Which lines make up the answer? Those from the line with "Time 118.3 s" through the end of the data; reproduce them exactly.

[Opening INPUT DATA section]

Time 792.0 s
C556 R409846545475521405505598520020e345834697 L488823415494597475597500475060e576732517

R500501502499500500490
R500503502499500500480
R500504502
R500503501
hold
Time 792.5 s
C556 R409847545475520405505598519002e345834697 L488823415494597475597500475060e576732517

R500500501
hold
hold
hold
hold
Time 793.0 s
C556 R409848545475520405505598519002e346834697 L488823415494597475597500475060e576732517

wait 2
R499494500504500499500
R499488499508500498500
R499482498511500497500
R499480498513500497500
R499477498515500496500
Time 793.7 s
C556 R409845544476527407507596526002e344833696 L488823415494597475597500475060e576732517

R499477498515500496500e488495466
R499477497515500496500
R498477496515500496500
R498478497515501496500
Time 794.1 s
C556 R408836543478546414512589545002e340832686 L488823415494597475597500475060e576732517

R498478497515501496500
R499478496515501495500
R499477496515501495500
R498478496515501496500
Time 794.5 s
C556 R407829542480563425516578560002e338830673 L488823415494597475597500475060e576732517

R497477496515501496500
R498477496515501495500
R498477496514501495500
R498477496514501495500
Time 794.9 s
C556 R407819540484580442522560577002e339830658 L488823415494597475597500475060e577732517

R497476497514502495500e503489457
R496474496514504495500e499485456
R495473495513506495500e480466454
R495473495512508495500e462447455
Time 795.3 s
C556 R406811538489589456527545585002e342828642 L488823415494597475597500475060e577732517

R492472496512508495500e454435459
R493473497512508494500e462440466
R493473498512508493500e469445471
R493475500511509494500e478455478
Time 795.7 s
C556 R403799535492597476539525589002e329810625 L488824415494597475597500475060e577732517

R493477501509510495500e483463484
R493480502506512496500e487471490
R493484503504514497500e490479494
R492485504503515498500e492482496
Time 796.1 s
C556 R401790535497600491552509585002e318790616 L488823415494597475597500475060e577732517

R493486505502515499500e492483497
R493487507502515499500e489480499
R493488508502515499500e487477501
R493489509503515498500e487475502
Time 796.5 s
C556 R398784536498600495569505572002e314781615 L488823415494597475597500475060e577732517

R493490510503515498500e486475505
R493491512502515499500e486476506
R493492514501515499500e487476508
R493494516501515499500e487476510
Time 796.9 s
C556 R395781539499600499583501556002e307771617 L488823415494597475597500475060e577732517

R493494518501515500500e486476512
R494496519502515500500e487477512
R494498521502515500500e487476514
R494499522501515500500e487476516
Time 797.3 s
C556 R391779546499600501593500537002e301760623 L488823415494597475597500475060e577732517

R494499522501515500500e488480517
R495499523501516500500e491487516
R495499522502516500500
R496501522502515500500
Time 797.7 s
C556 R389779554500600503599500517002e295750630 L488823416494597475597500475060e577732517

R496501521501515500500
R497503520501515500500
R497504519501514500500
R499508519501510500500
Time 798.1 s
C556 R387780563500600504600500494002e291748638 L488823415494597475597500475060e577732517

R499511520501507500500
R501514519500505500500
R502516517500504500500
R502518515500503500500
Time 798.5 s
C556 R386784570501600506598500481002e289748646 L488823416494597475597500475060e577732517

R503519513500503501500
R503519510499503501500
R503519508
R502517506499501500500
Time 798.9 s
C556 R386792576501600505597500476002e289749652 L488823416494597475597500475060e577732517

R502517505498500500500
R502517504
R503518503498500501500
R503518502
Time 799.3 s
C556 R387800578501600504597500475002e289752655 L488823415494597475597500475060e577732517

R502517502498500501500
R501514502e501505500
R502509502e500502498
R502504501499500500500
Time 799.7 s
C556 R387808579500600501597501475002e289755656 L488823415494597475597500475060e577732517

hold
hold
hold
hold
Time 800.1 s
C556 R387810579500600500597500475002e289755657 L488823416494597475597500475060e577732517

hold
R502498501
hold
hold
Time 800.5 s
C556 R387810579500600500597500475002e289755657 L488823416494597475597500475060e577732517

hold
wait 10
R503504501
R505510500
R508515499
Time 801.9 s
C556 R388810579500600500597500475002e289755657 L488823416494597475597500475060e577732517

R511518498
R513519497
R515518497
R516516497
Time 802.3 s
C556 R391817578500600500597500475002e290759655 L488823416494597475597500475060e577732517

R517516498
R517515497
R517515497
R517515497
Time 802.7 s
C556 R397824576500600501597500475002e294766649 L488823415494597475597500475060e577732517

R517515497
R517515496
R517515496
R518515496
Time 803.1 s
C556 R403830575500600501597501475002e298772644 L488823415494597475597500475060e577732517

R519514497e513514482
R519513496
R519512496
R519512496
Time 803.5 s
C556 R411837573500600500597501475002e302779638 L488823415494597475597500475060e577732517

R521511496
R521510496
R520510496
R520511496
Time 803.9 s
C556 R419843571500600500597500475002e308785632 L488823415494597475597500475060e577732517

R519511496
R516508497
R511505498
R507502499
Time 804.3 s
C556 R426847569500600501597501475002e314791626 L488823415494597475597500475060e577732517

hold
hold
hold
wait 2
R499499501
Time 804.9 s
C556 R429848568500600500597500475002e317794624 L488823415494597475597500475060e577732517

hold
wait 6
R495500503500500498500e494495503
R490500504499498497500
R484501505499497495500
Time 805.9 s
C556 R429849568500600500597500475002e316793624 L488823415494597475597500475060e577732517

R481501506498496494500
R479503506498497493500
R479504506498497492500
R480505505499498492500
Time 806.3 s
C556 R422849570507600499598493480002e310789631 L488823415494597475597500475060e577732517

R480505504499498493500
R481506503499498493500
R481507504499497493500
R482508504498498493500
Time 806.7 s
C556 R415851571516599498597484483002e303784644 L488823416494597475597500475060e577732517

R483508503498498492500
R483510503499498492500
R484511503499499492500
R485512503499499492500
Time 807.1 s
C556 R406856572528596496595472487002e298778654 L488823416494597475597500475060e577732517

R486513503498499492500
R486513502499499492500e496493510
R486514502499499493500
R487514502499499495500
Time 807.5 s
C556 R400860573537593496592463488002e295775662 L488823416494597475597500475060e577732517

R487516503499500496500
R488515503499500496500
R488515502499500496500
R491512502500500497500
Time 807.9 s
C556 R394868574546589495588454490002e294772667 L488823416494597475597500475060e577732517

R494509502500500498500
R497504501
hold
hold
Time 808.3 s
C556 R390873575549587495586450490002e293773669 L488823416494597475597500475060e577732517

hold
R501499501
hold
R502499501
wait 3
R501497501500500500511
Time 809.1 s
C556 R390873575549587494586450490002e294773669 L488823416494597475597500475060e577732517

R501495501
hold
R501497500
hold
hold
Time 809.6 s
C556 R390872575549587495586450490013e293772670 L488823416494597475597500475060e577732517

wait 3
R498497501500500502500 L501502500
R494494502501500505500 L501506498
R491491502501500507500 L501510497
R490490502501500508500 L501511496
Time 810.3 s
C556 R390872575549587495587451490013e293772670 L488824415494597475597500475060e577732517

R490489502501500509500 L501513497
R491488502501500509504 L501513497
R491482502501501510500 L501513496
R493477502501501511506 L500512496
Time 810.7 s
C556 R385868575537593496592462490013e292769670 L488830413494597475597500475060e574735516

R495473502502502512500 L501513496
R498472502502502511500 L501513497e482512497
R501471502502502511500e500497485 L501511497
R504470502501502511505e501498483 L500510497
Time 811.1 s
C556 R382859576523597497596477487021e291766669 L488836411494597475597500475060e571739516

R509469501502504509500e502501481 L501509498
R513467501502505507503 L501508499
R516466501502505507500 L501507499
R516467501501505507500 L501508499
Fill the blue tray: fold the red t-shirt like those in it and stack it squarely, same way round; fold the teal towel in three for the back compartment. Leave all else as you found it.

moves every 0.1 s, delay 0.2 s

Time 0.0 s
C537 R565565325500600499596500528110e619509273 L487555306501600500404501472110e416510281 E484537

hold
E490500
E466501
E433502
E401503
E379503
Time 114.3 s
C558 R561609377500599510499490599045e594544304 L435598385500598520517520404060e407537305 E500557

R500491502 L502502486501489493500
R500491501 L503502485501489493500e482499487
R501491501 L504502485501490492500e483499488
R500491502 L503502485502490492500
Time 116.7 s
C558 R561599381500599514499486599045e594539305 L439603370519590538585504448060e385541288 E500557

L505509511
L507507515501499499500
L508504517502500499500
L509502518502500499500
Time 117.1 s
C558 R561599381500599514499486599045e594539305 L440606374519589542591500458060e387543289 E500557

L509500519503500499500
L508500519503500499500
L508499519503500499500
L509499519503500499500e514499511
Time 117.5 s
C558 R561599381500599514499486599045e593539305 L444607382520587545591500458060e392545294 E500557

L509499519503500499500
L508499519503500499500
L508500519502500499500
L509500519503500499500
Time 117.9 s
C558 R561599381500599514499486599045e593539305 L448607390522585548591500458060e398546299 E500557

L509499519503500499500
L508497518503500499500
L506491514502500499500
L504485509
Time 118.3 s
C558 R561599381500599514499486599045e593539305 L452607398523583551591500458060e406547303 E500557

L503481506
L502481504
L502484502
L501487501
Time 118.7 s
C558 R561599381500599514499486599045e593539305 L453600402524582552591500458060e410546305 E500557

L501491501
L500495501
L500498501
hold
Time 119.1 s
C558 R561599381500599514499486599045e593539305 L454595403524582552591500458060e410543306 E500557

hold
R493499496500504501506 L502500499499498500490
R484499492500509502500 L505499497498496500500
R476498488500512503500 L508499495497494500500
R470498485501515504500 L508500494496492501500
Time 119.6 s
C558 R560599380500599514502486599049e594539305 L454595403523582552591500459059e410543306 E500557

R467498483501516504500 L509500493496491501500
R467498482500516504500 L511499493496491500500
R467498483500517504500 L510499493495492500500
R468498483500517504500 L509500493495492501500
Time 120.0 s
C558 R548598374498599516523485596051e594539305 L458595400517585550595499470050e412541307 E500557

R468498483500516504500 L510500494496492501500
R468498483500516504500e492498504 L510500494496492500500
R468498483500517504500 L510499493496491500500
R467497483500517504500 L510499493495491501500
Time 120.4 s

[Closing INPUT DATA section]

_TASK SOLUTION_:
Time 118.3 s
C558 R561599381500599514499486599045e593539305 L452607398523583551591500458060e406547303 E500557

L503481506
L502481504
L502484502
L501487501
Time 118.7 s
C558 R561599381500599514499486599045e593539305 L453600402524582552591500458060e410546305 E500557

L501491501
L500495501
L500498501
hold
Time 119.1 s
C558 R561599381500599514499486599045e593539305 L454595403524582552591500458060e410543306 E500557

hold
R493499496500504501506 L502500499499498500490
R484499492500509502500 L505499497498496500500
R476498488500512503500 L508499495497494500500
R470498485501515504500 L508500494496492501500
Time 119.6 s
C558 R560599380500599514502486599049e594539305 L454595403523582552591500459059e410543306 E500557

R467498483501516504500 L509500493496491501500
R467498482500516504500 L511499493496491500500
R467498483500517504500 L510499493495492500500
R468498483500517504500 L509500493495492501500
Time 120.0 s
C558 R548598374498599516523485596051e594539305 L458595400517585550595499470050e412541307 E500557

R468498483500516504500 L510500494496492501500
R468498483500516504500e492498504 L510500494496492500500
R468498483500517504500 L510499493496491500500
R467497483500517504500 L510499493495491501500
Time 120.4 s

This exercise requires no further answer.